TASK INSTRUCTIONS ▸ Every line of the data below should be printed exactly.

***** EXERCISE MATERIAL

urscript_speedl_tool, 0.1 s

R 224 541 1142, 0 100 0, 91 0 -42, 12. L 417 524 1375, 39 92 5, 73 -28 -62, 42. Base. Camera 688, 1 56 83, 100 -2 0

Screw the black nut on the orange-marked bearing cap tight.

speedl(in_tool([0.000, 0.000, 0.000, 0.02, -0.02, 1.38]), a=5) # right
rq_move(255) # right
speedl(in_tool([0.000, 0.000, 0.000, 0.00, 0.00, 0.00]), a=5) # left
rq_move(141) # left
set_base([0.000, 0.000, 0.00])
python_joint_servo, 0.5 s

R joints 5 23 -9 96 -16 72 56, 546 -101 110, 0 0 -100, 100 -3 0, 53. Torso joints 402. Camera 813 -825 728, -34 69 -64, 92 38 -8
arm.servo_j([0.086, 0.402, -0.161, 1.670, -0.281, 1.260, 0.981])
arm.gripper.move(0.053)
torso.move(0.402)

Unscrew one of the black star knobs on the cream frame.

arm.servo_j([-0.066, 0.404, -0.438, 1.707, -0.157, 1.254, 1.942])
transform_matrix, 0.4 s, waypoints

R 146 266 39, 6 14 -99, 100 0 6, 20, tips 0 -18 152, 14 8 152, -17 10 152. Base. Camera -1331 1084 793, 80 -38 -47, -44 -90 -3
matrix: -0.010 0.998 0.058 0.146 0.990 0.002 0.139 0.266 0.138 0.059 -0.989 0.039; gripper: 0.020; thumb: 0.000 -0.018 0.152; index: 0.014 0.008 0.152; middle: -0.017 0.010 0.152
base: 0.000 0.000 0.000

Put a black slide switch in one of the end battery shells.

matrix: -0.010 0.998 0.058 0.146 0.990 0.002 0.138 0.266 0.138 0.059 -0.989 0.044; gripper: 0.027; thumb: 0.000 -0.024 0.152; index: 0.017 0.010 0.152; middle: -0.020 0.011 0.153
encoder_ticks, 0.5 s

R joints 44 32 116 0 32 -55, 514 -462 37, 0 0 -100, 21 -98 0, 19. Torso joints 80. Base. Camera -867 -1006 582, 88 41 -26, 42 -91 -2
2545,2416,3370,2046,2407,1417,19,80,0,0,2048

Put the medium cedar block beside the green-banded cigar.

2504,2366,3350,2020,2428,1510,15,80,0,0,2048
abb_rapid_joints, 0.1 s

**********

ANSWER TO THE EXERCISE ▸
urscript_speedl_tool, 0.1 s

R 224 541 1142, 0 100 0, 91 0 -42, 12. L 417 524 1375, 39 92 5, 73 -28 -62, 42. Base. Camera 688, 1 56 83, 100 -2 0

Screw the black nut on the orange-marked bearing cap tight.

speedl(in_tool([0.000, 0.000, 0.000, 0.02, -0.02, 1.38]), a=5) # right
rq_move(255) # right
speedl(in_tool([0.000, 0.000, 0.000, 0.00, 0.00, 0.00]), a=5) # left
rq_move(141) # left
set_base([0.000, 0.000, 0.00])
python_joint_servo, 0.5 s

R joints 5 23 -9 96 -16 72 56, 546 -101 110, 0 0 -100, 100 -3 0, 53. Torso joints 402. Camera 813 -825 728, -34 69 -64, 92 38 -8
arm.servo_j([0.086, 0.402, -0.161, 1.670, -0.281, 1.260, 0.981])
arm.gripper.move(0.053)
torso.move(0.402)

Unscrew one of the black star knobs on the cream frame.

arm.servo_j([-0.066, 0.404, -0.438, 1.707, -0.157, 1.254, 1.942])
transform_matrix, 0.4 s, waypoints

R 146 266 39, 6 14 -99, 100 0 6, 20, tips 0 -18 152, 14 8 152, -17 10 152. Base. Camera -1331 1084 793, 80 -38 -47, -44 -90 -3
matrix: -0.010 0.998 0.058 0.146 0.990 0.002 0.139 0.266 0.138 0.059 -0.989 0.039; gripper: 0.020; thumb: 0.000 -0.018 0.152; index: 0.014 0.008 0.152; middle: -0.017 0.010 0.152
base: 0.000 0.000 0.000

Put a black slide switch in one of the end battery shells.

matrix: -0.010 0.998 0.058 0.146 0.990 0.002 0.138 0.266 0.138 0.059 -0.989 0.044; gripper: 0.027; thumb: 0.000 -0.024 0.152; index: 0.017 0.010 0.152; middle: -0.020 0.011 0.153
encoder_ticks, 0.5 s

R joints 44 32 116 0 32 -55, 514 -462 37, 0 0 -100, 21 -98 0, 19. Torso joints 80. Base. Camera -867 -1006 582, 88 41 -26, 42 -91 -2
2545,2416,3370,2046,2407,1417,19,80,0,0,2048

Put the medium cedar block beside the green-banded cigar.

2504,2366,3350,2020,2428,1510,15,80,0,0,2048
abb_rapid_joints, 0.1 s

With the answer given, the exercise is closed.